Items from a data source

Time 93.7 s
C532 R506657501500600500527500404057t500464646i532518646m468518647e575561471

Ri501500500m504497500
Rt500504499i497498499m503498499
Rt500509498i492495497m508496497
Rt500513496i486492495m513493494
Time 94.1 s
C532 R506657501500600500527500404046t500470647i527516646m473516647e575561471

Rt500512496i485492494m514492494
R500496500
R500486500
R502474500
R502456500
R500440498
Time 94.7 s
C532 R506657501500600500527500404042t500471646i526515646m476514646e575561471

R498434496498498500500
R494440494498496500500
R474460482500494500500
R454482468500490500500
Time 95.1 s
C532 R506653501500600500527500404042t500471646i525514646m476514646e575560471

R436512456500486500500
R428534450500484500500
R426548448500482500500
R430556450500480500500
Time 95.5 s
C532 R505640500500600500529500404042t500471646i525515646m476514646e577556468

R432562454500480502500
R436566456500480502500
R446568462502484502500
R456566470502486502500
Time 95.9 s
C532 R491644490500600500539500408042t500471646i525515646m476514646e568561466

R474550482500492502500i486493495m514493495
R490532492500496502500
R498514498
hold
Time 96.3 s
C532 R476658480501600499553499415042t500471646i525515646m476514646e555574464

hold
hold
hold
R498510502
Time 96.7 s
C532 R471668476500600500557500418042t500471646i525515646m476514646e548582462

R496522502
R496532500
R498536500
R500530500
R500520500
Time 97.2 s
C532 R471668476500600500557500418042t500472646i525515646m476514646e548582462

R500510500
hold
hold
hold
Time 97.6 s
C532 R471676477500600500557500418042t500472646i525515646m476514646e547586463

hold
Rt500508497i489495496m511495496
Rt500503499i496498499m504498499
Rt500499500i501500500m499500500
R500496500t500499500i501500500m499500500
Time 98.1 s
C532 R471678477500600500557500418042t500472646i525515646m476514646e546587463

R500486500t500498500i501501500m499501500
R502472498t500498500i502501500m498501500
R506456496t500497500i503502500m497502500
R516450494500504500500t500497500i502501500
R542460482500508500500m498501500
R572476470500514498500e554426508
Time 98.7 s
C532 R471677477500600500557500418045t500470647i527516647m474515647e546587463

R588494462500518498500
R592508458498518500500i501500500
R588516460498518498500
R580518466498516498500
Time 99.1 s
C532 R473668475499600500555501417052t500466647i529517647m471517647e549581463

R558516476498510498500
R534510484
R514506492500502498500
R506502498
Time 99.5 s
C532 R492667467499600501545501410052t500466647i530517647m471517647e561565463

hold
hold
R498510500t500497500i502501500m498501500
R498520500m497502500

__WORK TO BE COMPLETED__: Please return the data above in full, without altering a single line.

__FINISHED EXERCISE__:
Time 93.7 s
C532 R506657501500600500527500404057t500464646i532518646m468518647e575561471

Ri501500500m504497500
Rt500504499i497498499m503498499
Rt500509498i492495497m508496497
Rt500513496i486492495m513493494
Time 94.1 s
C532 R506657501500600500527500404046t500470647i527516646m473516647e575561471

Rt500512496i485492494m514492494
R500496500
R500486500
R502474500
R502456500
R500440498
Time 94.7 s
C532 R506657501500600500527500404042t500471646i526515646m476514646e575561471

R498434496498498500500
R494440494498496500500
R474460482500494500500
R454482468500490500500
Time 95.1 s
C532 R506653501500600500527500404042t500471646i525514646m476514646e575560471

R436512456500486500500
R428534450500484500500
R426548448500482500500
R430556450500480500500
Time 95.5 s
C532 R505640500500600500529500404042t500471646i525515646m476514646e577556468

R432562454500480502500
R436566456500480502500
R446568462502484502500
R456566470502486502500
Time 95.9 s
C532 R491644490500600500539500408042t500471646i525515646m476514646e568561466

R474550482500492502500i486493495m514493495
R490532492500496502500
R498514498
hold
Time 96.3 s
C532 R476658480501600499553499415042t500471646i525515646m476514646e555574464

hold
hold
hold
R498510502
Time 96.7 s
C532 R471668476500600500557500418042t500471646i525515646m476514646e548582462

R496522502
R496532500
R498536500
R500530500
R500520500
Time 97.2 s
C532 R471668476500600500557500418042t500472646i525515646m476514646e548582462

R500510500
hold
hold
hold
Time 97.6 s
C532 R471676477500600500557500418042t500472646i525515646m476514646e547586463

hold
Rt500508497i489495496m511495496
Rt500503499i496498499m504498499
Rt500499500i501500500m499500500
R500496500t500499500i501500500m499500500
Time 98.1 s
C532 R471678477500600500557500418042t500472646i525515646m476514646e546587463

R500486500t500498500i501501500m499501500
R502472498t500498500i502501500m498501500
R506456496t500497500i503502500m497502500
R516450494500504500500t500497500i502501500
R542460482500508500500m498501500
R572476470500514498500e554426508
Time 98.7 s
C532 R471677477500600500557500418045t500470647i527516647m474515647e546587463

R588494462500518498500
R592508458498518500500i501500500
R588516460498518498500
R580518466498516498500
Time 99.1 s
C532 R473668475499600500555501417052t500466647i529517647m471517647e549581463

R558516476498510498500
R534510484
R514506492500502498500
R506502498
Time 99.5 s
C532 R492667467499600501545501410052t500466647i530517647m471517647e561565463

hold
hold
R498510500t500497500i502501500m498501500
R498520500m497502500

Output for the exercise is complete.